Last One Standing Is a Dead Man
by
“Noir-noir” someone remarked, and one might wonder how in a first feature at a mere twenty-six, Géla Babluani can have written and directed the award-winning updated throwback that is 13/Tzameti. Russian Georgia-born and cinematically educated in Paris, Babluani knows his ‘50s French cinema and, “childhood memories . . . like rays of light which cut through the darkness [and] come back to me,” the great past Soviet films and those of his regarded filmmaker father, Temur.
Cinematographer Tariel Meliava’s camera in black-and-white high-contrast graininess, the unrelievedly seedy mise-en-scène and stubbly participants -- virtually no female presence -- and plot complications-twists, have already called forth comparisons with early Hitchcock, Bresson, Wenders and Polanski. Short jumpy scenes, less graphic flash than Reservoir Dogs and -- inevitable comparison -- a meaningful less meaning than the penultimate The Deer Hunter sequence, add to making this an icy cool début that may not grab everyone but will delight cinephiles.
While not exactly repellent, none of the numerous characters is what can be called attractive. Sympathy has to hover around the twenty-two-year-old protagonist Sébastien (Géla’s brother Georges), ambiguously innocent and sacrificing, yet also morally indecisive, taciturn and, up to and arguably right through the end, none too bright. There are purposely unresolved Raymond Chadler-esque issues and gaps, a deliberate look-alike refusal to differentiate the players -- including flics from crooks -- and a deadpan dénouement that is reckoned on, enriches a struggling immigrant family and casually betrays only one of the numerous underworldlings, shabbily dapper Schloendorf (Vania Vilers).

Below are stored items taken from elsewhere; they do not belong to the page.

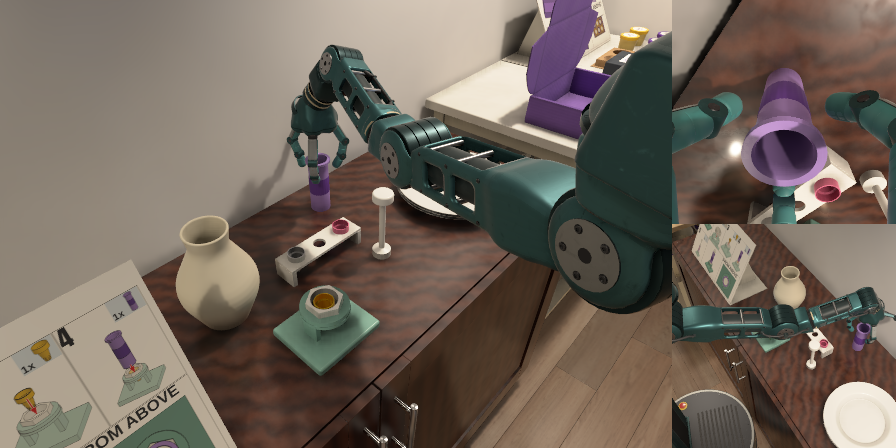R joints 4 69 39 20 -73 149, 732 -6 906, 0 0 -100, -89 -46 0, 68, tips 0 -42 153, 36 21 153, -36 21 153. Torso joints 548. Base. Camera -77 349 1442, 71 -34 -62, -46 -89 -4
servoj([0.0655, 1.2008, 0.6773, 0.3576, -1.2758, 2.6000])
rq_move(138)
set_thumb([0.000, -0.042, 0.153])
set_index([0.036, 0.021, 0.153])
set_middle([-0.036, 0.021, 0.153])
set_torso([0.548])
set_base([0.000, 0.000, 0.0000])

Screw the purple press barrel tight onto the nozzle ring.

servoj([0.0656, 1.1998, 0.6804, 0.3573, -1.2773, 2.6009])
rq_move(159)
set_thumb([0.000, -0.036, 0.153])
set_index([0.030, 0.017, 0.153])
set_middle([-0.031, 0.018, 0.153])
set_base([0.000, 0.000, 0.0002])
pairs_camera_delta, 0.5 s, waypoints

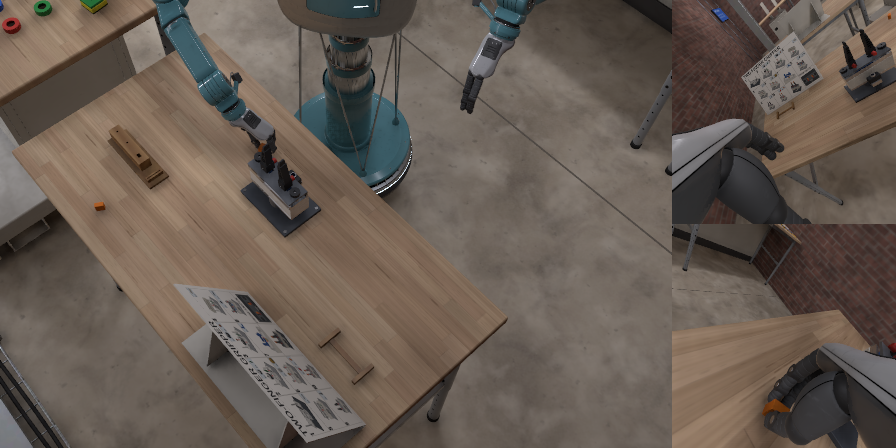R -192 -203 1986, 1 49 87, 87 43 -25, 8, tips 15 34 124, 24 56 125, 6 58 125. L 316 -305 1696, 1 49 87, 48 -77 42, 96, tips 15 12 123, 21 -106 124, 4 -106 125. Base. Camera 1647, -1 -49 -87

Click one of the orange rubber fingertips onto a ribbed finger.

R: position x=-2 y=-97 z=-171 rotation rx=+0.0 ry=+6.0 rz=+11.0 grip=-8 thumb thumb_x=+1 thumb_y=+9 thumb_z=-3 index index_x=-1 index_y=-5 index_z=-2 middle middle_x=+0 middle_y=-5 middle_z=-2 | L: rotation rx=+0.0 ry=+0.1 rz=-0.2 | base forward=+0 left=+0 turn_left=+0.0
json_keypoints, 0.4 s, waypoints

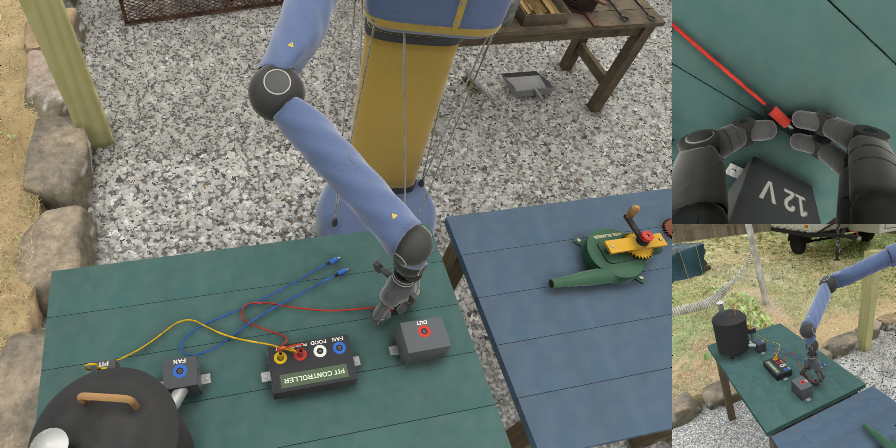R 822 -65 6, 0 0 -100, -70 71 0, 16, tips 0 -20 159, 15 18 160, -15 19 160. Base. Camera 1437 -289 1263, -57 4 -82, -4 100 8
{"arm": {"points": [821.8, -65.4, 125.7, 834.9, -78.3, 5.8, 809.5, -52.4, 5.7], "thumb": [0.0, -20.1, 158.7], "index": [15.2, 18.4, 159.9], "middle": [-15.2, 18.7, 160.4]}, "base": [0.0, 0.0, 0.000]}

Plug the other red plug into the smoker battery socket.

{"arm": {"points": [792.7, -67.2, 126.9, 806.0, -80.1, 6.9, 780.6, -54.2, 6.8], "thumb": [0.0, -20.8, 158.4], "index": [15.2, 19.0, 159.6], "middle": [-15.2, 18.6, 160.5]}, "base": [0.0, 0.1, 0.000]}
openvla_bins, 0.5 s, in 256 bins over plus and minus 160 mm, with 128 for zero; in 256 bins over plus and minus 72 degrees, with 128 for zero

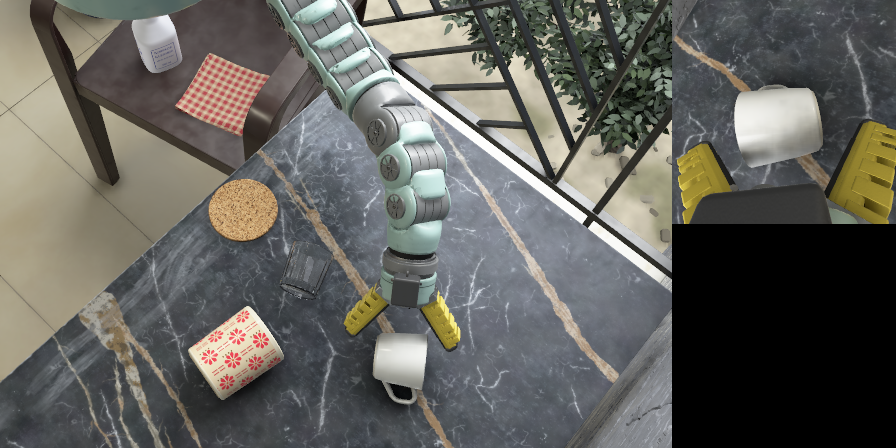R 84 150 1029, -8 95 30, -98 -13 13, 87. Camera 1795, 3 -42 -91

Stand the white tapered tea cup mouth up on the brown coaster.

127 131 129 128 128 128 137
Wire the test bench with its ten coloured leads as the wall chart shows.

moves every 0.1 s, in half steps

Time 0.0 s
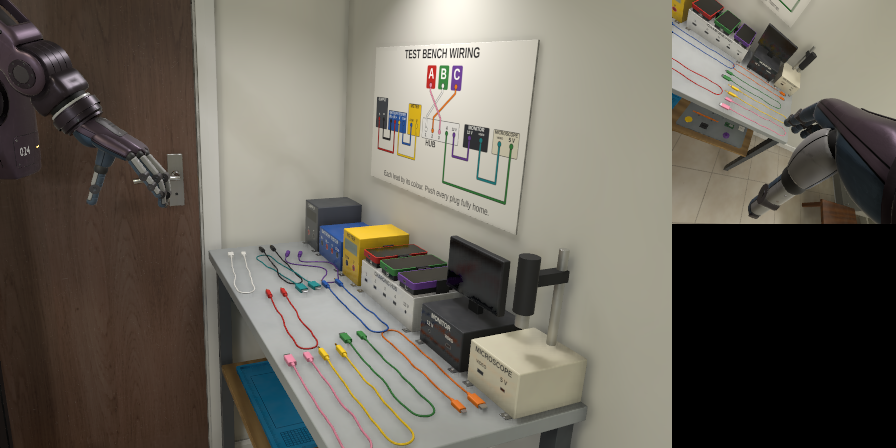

In this milieu where life and death are literally a morphine-supported crapshoot, speech is close and clipped, personalities subservient to situation, personal names of such unimportance that most do not actually have noticeable ones while others are identifiable by function or by numbers on sweaty tee shirts or by physical tags, e.g., a broken nose, Schloendorf’s cane-aided limp, Number 3’s gross diarrhetic bulk and 1’s bespectacled tininess.
The spectator and Sébastien stumble into this menagerie with “no idea what it’s about.” In helping out his family through makeshift labor as roofer at a down-at-heels house on the French coast, the simple young man is drawn into the affairs and overdose death of Jean-François Godon (Philippe Passon). Surveilling the latter, the police ineptly try to shadow the roofer when he eavesdrops and then takes up the promise of money in an anticipated letter ill-winded his way. Its succinct spy-movie instructions lead to an abandoned château in the woods.
The place is crowded tonight. Gamblers have assembled for the present edition of a peripatetic event, though appreciably smaller than a previous one in Istanbul. The game, Sébastien and we learn, is a circular Russian roulette, where betting is on players whose revolvers point, not at their own heads but at those immediately in front. Round One specifies one round in each cylinder; Round Two, two bullets, and so on, until a lottery determines which two of the survivors are to face off in a Duel. In the highly organized event, wagers under one-hundred thousand dollars are “not worth it,” the edgy shooters are psychopathic, psychotic or drugged, and, forced into replacing Godon as Number 13 in the eight-hundred-fifty- thousand-dollar prize competition, the hero is handled, backed and bullied by tough guy Alain (Fred Ulysse) and his henchmen.
Along with the cash, suspense piles up. The buildup well handled, no splattered gore and losers’ bodies unobtrusively removed, the audience expectantly hushes in the film and the movie theater, eyeing the naked lightbulb signal while the master of ceremonies (Pascal Bongard) barks instructions and chambers are spun with unnatural loudness. Life here is transformed in this supreme risk and thrill, the ultimate extreme sport, where reward is money and nothing more.
Having lost the scent, upholders of law but not appealing, the police nevertheless have at least their advantage of ubiquity. Sooner or later to re-enter the picture, they arrive too late for some, too early for others. 13 (honored at Venice in 2005 and at Sundance in 2006) has no facile moralizing -- or preachiness of any sort, for that matter -- and that objectivity, with the reinforcement of controlled coldness of daring technique, makes for absorbing film. Overused frisson, after all, derives from frigēre, “to be cold.”